0
votes

I'm pulling data into SAS from a SQL server database with a (SAS DI) extract transformation. The data in the table goes back several years and has a little over 16 million rows; I only need data for the last few years which should amount to roughly 2.6 million rows.

So my extract uses a datetime filter. The autogenerated proc sql looks as follows (after obfuscating the libref, table, and column names):

%let SYSLAST = %nrquote(LIBREF.SRC_TBL); 

proc sql;
   create table work.WFJVX4PU as
      select
         col1,
         col2,
         dt_col,
         col3
   from &SYSLAST
      where dt_col >= &start_dt
   ;
quit;

The code works and returns the desired rows, but it takes far too long to run when compared with executing a similar query directly on the SQL server. When inspecting the statistics of the execution I discovered that the entire table was brought into SAS before the where clause was applied.

I remember reading that this will occur when attempting to use filters that apply functions to source data (a la datepart(dt_col) >= input("&start_date",date9.)) which is why I tried to pass the datetime used by the filter directly to the SQL engine. I also tried the "datepart" approach and got the same result.
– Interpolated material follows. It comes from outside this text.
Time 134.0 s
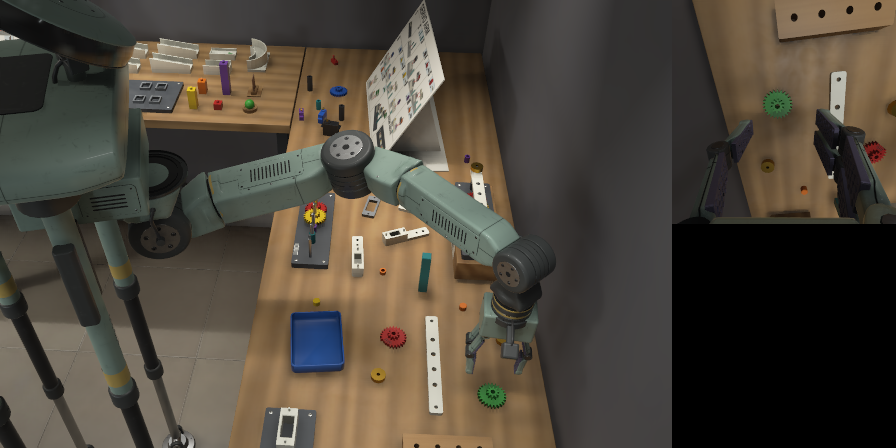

Is there something else I should be doing to apply the filter server side before bringing the data into SAS? This isn't the experience I've had in the past when working with other database tables (e.g. Teradata, MySQL, Oracle, etc).

Additional Details:

The macro variable start_date is defined using the SAS DI prompt creation tool; the auto-generated code for this is

%let start_date_label = 730 days ago (July 02, 2017);
%let start_date_rel = D-730D;
%let start_date = 02Jul2017;

I then create the datetime macro variable start_dt by executing the following in the precode of the job:

%let start_dt = %sysfunc(dhms("&start_date"d,0,0,0));

Below is the libname statement (after obfuscation):

LIBNAME MYLIB SQLSVR  CONNECTION=SHARED  PRESERVE_TAB_NAMES=YES  dbconinit="set ansi_warnings off;use MY_DB_NAME;set nocount on;"  Datasrc=MY_DATA_SRC  SCHEMA=dbo  AUTHDOMAIN="my_sql_authentication" ;

If I modify the where clause to use a literal of the form '2019-06-25' then SAS throws the error

ERROR: Expression using greater than or equal (>=) has components that are of different data types.
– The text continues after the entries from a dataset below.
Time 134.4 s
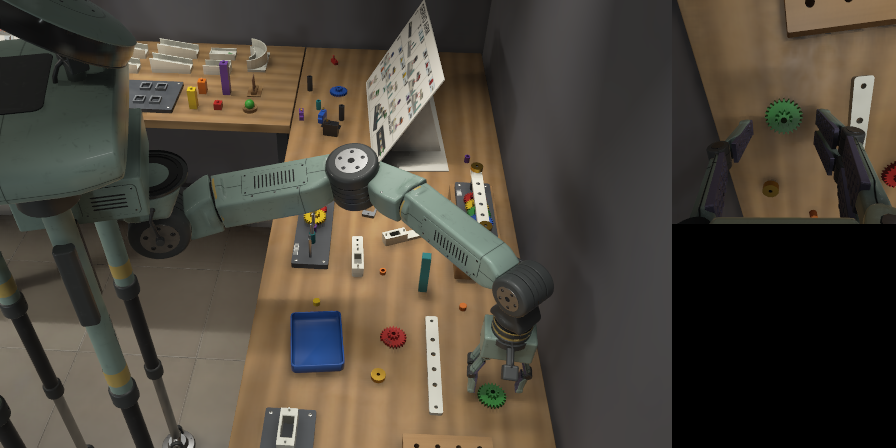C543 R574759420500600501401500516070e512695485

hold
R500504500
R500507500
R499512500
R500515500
because the dt_col field is of type numeric (format datetime22.3) on the SAS instance of the SQL server table that is registered from the library. If I use a literal as follows:

dt_col >= '25JUN2019'D

then I do get the desired set of rows (despite comparison between a datetime field and a date literal), but the query still takes a long time to execute and the job statistics indicate SAS is still grabbing all 16 million rows to perform this task.

UPDATE

I'm having issues following Tom's advice below. If I execute the following code:

LIBNAME MYLIB SQLSVR  CONNECTION=SHARED  PRESERVE_TAB_NAMES=YES  dbconinit="set ansi_warnings off;use MYDB;set nocount on;"  Datasrc=MYSRC  SCHEMA=dbo  AUTHDOMAIN="my_sql_authentication" ; 

/*---- Map the columns  ----*/ 
proc datasets lib = work nolist nowarn memtype = (data view);
   delete sql_psthru2;
quit;

proc sql;
   create table work.sql_psthru2 as
      select
         col1,
         col2,
         dt_col,
         col3
   from MYLIB.MYTBL
      where dt_col>= '25JUN2019'd
   ;
quit;

then I get data from the database, but if I execute

LIBNAME MYLIB SQLSVR  CONNECTION=SHARED  PRESERVE_TAB_NAMES=YES  dbconinit="set ansi_warnings off;use MYDB;set nocount on;"  Datasrc=MYSRC  SCHEMA=dbo  AUTHDOMAIN="my_sql_authentication" ;
proc sql;

  connect using MYLIB; 
  create table work.sql_psthru as
    select * from connection to MYLIB
    (select
     col1
    ,col2
    ,dt_col
    from MYTBL
    where dt_col >= '2019-06-25'
    )
   ;
quit;

then I receive the error

ERROR: CLI error trying to establish connection: [DataDirect][ODBC lib] Data source name not found and no default driver specified

immediately after the connect using MYLIB; line. I've tried many variants of the explicit passthru which I've found all over the internet which I won't post here, but none worked.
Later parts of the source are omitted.